Но все это было потом.
Потом она вспоминала, как они проходили мимо магазина мужской одежды и она предложила зайти и выбрать для него несколько рубашек.
Он согласился и купил две рубашки, одну в клетку, другую в полоску, – те, что она посоветовала ему. Он не очень понимал в таких делах. Олег – тот разбирался. Любил, чтобы воротничок был хорошего покроя. Любил яркие цвета, смелые линии. Любил, чтобы знакомые замечали, как он одет, и одобряли обновку.
Стах не любил, словно смущался говорить об одежде. Купили, и ладно. Рубахи ему пригодятся. Вроде они ничего.
Он не умел заботиться о себе. Или не хотел.
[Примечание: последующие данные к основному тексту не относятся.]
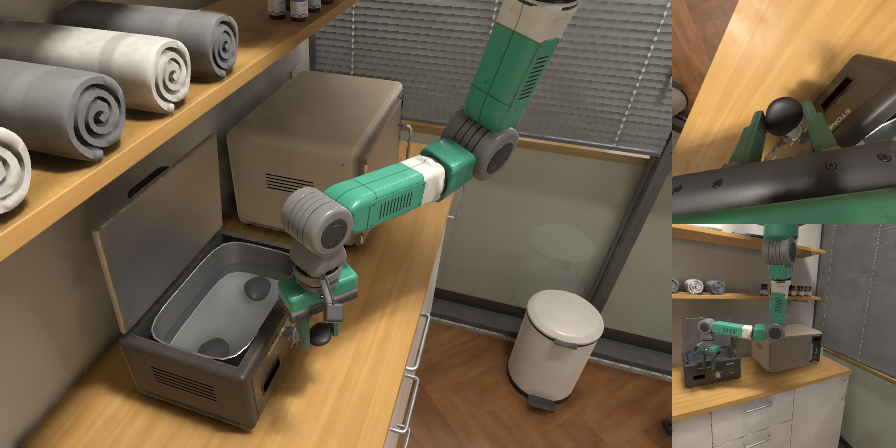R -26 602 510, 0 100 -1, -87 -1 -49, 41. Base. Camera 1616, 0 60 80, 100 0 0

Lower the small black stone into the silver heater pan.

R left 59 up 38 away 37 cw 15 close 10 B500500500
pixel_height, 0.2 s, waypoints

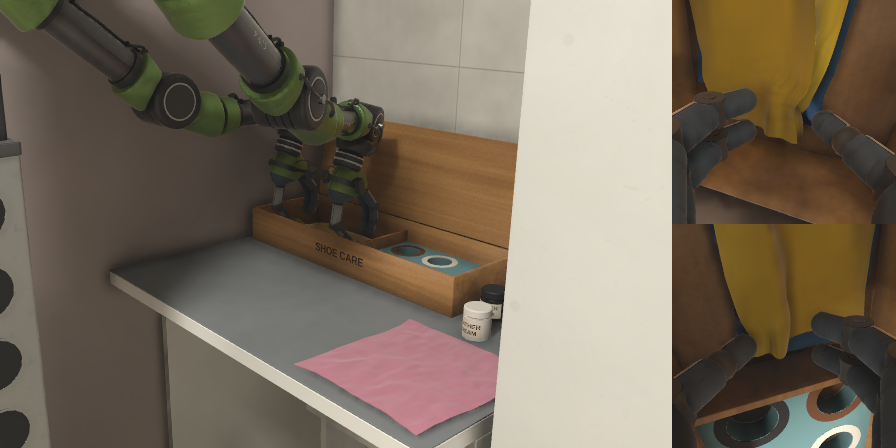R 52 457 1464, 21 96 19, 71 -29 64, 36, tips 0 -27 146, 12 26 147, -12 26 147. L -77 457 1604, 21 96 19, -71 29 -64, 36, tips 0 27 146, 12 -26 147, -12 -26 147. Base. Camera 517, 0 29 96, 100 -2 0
Многое из того, что казалось ей достойным внимания, для него было чепухой, пустяком, о котором не стоило говорить.
Он хотел понять, как она живет, и сопоставить ее жизнь со своей. Потом она вспоминала, как они сидели на скамейке в скверике у Большого театра. Когда-то они были в этом театре вместе. На «Лебедином озере». Им дали на вешалке номерок, и как ни вертели они его, получалось шестьдесят девять. Они сидели где-то высоко, ярусе на третьем, вровень с огромной хрустальной люстрой, свисающей с потолка.
Он был в военной форме, которая шла ему, как, впрочем, все, что он носил. Она помнила все, что он носил еще тогда, мальчишкой. Все его рубашки, и матроску, и бекешу, перешитую из отцовской. И дубленый полушубок, и самый запах овчины, о которую любила тереться щекой.
И вот они снова вдвоем. Сидят в скверике у театра.